Nvidia CEO Jensen Huang delivers a keynote speech during the Nvidia GTC AI conference at SAP Center on March 18, 2024 in San Jose, California.
Justin Sullivan | Getty Images
The new generation of AI-powered graphics processors is called Blackwell. Blackwell's first chip is called the GB200 and will ship later this year. Nvidia has been luring its customers with more powerful chips to stimulate new orders. For example, companies and software makers are still scrambling to obtain current generation “Hopper” H100 chips and similar chips.
“Hopper is great, but we need bigger GPUs,” Nvidia CEO Jensen Huang said Monday at the company's developer conference in California.
Nvidia shares fell more than 1% in extended trading Monday.
The company also introduced a revenue-generating program called NIM that will facilitate the deployment of AI, giving customers another reason to continue using Nvidia chips amid a growing field of competitors.
Nvidia executives say the company has become less of a mercenary chip provider, and more of a platform provider, like Microsoft or Apple, on which other companies can build software.
“Blackwell is not a chip, it is the name of a platform,” Huang said.
“The commercially salable product was the GPU and the software was intended to help people use the GPU in different ways,” Nvidia Foundation Vice President Manuvir Das said in an interview. “Of course, we still do that.
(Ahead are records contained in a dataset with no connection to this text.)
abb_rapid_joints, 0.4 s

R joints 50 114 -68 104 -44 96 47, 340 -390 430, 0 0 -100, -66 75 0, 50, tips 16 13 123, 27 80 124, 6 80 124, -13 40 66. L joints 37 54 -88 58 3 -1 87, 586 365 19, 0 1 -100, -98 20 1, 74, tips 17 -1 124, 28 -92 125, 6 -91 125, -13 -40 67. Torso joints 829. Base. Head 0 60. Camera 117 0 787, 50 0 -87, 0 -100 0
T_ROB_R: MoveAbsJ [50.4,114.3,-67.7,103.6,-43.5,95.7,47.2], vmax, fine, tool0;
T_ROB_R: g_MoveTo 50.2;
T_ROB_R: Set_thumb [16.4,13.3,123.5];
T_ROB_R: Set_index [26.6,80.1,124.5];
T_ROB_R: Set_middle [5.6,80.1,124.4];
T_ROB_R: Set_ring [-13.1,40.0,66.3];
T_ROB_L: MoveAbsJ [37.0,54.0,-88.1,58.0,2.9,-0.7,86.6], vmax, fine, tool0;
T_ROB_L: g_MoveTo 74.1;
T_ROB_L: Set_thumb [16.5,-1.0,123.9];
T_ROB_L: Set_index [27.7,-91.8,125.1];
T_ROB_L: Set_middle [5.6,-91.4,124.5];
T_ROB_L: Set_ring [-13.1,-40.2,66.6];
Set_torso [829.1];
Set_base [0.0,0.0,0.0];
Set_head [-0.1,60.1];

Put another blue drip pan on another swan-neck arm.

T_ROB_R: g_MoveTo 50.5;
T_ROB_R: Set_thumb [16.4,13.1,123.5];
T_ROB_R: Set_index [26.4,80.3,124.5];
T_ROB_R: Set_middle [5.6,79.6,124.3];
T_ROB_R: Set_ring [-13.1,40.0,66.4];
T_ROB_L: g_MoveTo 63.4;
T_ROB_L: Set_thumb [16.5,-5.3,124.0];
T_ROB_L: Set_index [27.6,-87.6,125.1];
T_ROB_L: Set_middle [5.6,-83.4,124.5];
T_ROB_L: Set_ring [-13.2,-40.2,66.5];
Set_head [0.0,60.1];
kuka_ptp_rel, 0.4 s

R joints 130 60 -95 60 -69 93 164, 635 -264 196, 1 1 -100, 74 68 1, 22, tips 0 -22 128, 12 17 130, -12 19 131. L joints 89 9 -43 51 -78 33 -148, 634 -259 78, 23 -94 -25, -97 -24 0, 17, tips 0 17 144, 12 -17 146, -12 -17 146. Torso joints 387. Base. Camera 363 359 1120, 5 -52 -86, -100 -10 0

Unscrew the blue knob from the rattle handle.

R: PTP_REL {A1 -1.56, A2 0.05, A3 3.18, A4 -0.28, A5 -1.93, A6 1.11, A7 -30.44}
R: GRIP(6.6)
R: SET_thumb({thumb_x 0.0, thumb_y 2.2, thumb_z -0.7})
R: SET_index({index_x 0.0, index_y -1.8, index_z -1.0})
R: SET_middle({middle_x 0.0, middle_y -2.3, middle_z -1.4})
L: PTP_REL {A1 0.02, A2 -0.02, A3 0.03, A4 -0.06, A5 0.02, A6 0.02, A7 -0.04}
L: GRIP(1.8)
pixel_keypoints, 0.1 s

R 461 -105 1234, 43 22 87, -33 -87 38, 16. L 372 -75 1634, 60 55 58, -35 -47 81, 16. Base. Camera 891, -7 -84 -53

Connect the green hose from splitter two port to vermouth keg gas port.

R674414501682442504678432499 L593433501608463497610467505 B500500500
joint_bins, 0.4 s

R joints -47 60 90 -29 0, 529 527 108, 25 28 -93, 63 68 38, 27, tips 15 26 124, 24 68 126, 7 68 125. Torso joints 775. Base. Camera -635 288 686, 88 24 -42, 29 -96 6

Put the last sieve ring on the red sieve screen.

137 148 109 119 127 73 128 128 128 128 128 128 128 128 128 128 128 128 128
But what's really changed is that we actually have a business software company now.”
Das said Nvidia's new software will make it easier to run software on any of Nvidia's GPUs, even older ones that may be better suited for deployment but not for building AI.
“If you're a developer, and you have an interesting model that you want people to adopt, if you put it into NIM, we'll make sure it's playable on all our GPUs, so you can reach a lot of people,” Das said.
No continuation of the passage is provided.